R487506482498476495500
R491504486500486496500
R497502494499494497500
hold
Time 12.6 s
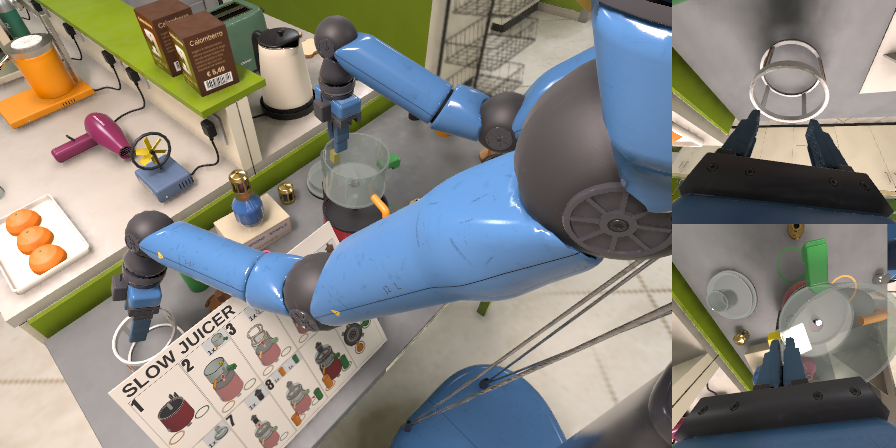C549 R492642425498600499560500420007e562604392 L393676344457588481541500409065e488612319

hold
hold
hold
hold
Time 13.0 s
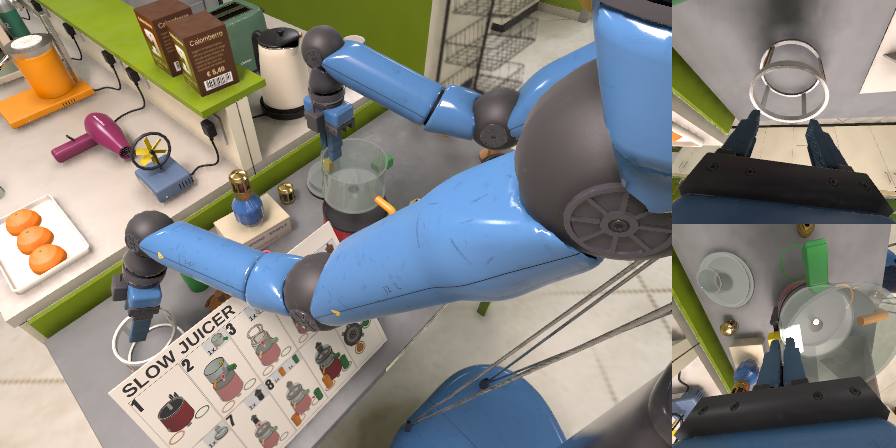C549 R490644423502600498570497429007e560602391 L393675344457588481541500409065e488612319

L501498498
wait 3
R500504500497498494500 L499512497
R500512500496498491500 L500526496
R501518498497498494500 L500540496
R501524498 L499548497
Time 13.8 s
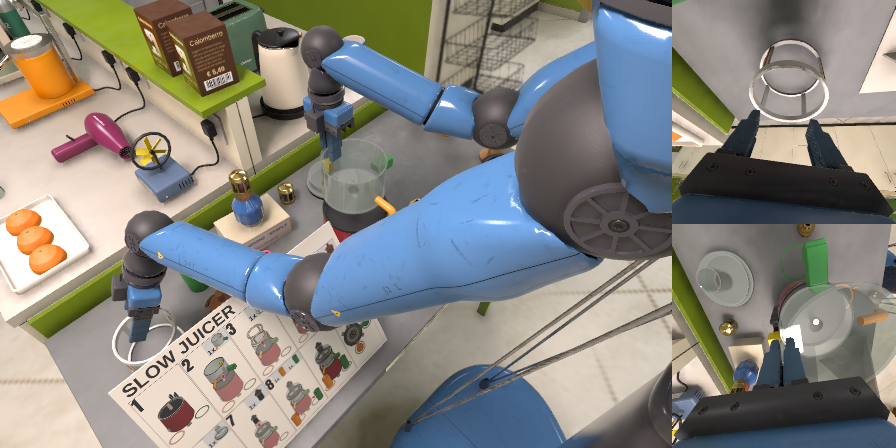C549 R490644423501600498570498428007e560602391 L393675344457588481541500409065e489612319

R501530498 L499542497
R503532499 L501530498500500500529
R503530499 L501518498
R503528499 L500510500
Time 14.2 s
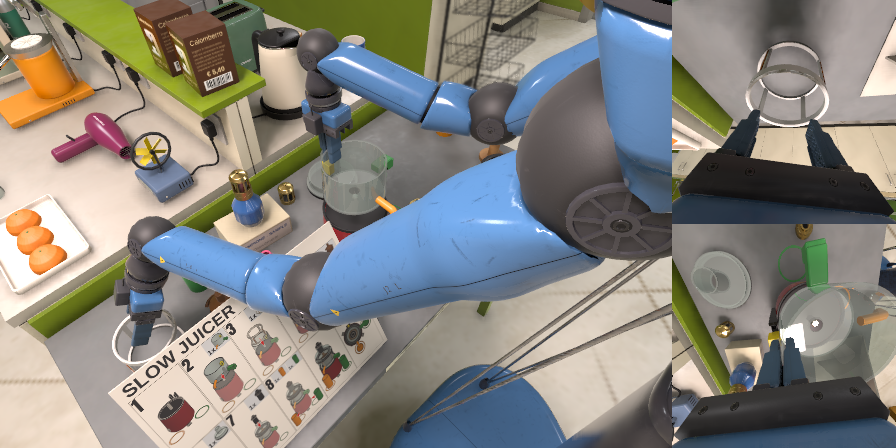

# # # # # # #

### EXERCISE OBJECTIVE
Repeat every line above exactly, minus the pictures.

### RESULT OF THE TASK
R487506482498476495500
R491504486500486496500
R497502494499494497500
hold
Time 12.6 s
C549 R492642425498600499560500420007e562604392 L393676344457588481541500409065e488612319

hold
hold
hold
hold
Time 13.0 s
C549 R490644423502600498570497429007e560602391 L393675344457588481541500409065e488612319

L501498498
wait 3
R500504500497498494500 L499512497
R500512500496498491500 L500526496
R501518498497498494500 L500540496
R501524498 L499548497
Time 13.8 s
C549 R490644423501600498570498428007e560602391 L393675344457588481541500409065e489612319

R501530498 L499542497
R503532499 L501530498500500500529
R503530499 L501518498
R503528499 L500510500
Time 14.2 s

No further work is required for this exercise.